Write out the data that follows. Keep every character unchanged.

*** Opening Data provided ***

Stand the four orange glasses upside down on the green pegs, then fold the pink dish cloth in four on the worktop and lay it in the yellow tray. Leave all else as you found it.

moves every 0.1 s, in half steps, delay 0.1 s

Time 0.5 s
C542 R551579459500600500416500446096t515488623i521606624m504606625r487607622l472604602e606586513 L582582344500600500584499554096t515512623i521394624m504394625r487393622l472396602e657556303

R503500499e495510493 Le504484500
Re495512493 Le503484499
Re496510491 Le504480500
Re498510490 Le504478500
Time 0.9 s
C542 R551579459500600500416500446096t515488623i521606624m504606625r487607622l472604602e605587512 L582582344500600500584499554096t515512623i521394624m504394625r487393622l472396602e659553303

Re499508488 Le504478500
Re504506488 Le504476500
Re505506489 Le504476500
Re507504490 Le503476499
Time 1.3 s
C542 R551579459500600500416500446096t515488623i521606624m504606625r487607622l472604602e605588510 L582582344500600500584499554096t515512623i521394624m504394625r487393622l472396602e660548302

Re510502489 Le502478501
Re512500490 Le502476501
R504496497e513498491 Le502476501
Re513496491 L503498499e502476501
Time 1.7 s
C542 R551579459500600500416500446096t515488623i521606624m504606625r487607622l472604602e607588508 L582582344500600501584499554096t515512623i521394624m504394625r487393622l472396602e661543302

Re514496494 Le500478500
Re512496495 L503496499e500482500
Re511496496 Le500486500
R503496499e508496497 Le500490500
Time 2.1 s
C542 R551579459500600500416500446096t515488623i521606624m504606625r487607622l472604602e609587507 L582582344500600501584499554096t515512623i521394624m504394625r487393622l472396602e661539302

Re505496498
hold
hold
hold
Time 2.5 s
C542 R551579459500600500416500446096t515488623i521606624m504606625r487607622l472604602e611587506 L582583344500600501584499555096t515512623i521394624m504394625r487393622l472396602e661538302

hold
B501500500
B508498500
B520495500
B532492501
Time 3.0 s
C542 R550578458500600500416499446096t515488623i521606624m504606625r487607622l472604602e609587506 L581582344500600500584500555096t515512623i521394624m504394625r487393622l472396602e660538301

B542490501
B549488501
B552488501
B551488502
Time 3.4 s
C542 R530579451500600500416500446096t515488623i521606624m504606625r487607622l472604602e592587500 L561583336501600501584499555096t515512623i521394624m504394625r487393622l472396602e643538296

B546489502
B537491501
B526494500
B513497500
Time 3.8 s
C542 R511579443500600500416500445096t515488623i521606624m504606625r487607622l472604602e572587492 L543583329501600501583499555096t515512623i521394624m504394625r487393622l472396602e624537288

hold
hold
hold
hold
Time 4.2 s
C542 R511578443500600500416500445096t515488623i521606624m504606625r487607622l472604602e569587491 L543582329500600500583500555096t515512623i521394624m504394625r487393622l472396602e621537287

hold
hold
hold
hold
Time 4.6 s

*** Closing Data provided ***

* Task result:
Stand the four orange glasses upside down on the green pegs, then fold the pink dish cloth in four on the worktop and lay it in the yellow tray. Leave all else as you found it.

moves every 0.1 s, in half steps, delay 0.1 s

Time 0.5 s
C542 R551579459500600500416500446096t515488623i521606624m504606625r487607622l472604602e606586513 L582582344500600500584499554096t515512623i521394624m504394625r487393622l472396602e657556303

R503500499e495510493 Le504484500
Re495512493 Le503484499
Re496510491 Le504480500
Re498510490 Le504478500
Time 0.9 s
C542 R551579459500600500416500446096t515488623i521606624m504606625r487607622l472604602e605587512 L582582344500600500584499554096t515512623i521394624m504394625r487393622l472396602e659553303

Re499508488 Le504478500
Re504506488 Le504476500
Re505506489 Le504476500
Re507504490 Le503476499
Time 1.3 s
C542 R551579459500600500416500446096t515488623i521606624m504606625r487607622l472604602e605588510 L582582344500600500584499554096t515512623i521394624m504394625r487393622l472396602e660548302

Re510502489 Le502478501
Re512500490 Le502476501
R504496497e513498491 Le502476501
Re513496491 L503498499e502476501
Time 1.7 s
C542 R551579459500600500416500446096t515488623i521606624m504606625r487607622l472604602e607588508 L582582344500600501584499554096t515512623i521394624m504394625r487393622l472396602e661543302

Re514496494 Le500478500
Re512496495 L503496499e500482500
Re511496496 Le500486500
R503496499e508496497 Le500490500
Time 2.1 s
C542 R551579459500600500416500446096t515488623i521606624m504606625r487607622l472604602e609587507 L582582344500600501584499554096t515512623i521394624m504394625r487393622l472396602e661539302

Re505496498
hold
hold
hold
Time 2.5 s
C542 R551579459500600500416500446096t515488623i521606624m504606625r487607622l472604602e611587506 L582583344500600501584499555096t515512623i521394624m504394625r487393622l472396602e661538302

hold
B501500500
B508498500
B520495500
B532492501
Time 3.0 s
C542 R550578458500600500416499446096t515488623i521606624m504606625r487607622l472604602e609587506 L581582344500600500584500555096t515512623i521394624m504394625r487393622l472396602e660538301

B542490501
B549488501
B552488501
B551488502
Time 3.4 s
C542 R530579451500600500416500446096t515488623i521606624m504606625r487607622l472604602e592587500 L561583336501600501584499555096t515512623i521394624m504394625r487393622l472396602e643538296

B546489502
B537491501
B526494500
B513497500
Time 3.8 s
C542 R511579443500600500416500445096t515488623i521606624m504606625r487607622l472604602e572587492 L543583329501600501583499555096t515512623i521394624m504394625r487393622l472396602e624537288

hold
hold
hold
hold
Time 4.2 s
C542 R511578443500600500416500445096t515488623i521606624m504606625r487607622l472604602e569587491 L543582329500600500583500555096t515512623i521394624m504394625r487393622l472396602e621537287

hold
hold
hold
hold
Time 4.6 s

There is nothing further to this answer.